- Location: Craig County Virginia, United States
- Coordinates: 37°34′17″N 80°9′25″W﻿ / ﻿37.57139°N 80.15694°W
- Area: 4,283 acres (17.33 km^{2})
- Administrator: U.S. Forest Service

= Potts Arm =

Protected natural area in Virginia, United States

Potts Arm, a wildland in the George Washington and Jefferson National Forests of western Virginia, has been recognized by the Wilderness Society as a special place worthy of protection from logging and road construction. The Wilderness Society has designated the area as a "Mountain Treasure".

Named after a spur extending off the main ridge of Potts Mountain, the area is popular with hunters, hikers, and anglers. Near the point where Potts Arm merges with Potts Mountain, there are good views in winter of Catawba Mountain.
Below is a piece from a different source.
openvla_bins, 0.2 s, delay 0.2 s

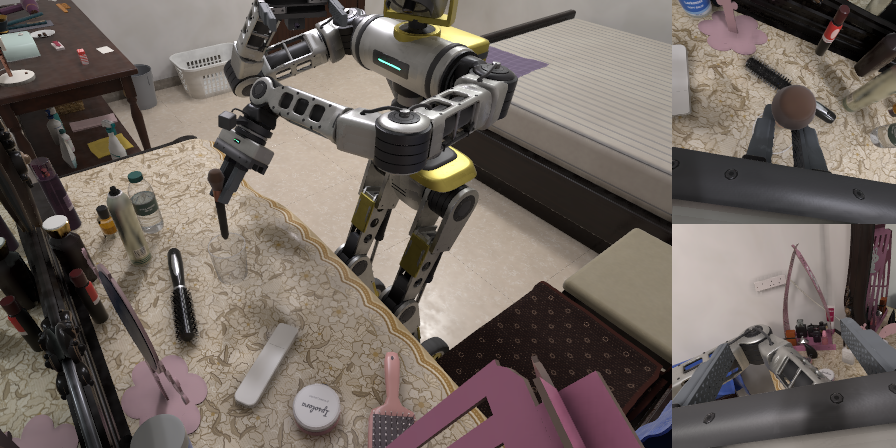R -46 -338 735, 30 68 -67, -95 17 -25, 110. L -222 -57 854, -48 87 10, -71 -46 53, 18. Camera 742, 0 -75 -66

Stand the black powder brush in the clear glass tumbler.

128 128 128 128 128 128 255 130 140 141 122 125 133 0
The area is part of the Barbours Creek-Shawvers Run Cluster.

==Location and access==
The area is located in the Appalachian Mountains of Southwestern Virginia, about 26 miles southwest of Covington, Virginia. Forest Road 604.1 is on the southeast; Potts Jeep Road, Forest Road 177.1, is on the east; and Sweet Springs Turnpike, Forest Road 176. is on the north and east.
Forest Road 176 is between the area and the Barbours Creek Wilderness

There are two designated trails in the area.
- Potts Arm, Forest Trail, 3.9 miles
- Potts Cove Trail, 1.67 miles
Cove Road, Forest Road 275, gives access to Potts Cove.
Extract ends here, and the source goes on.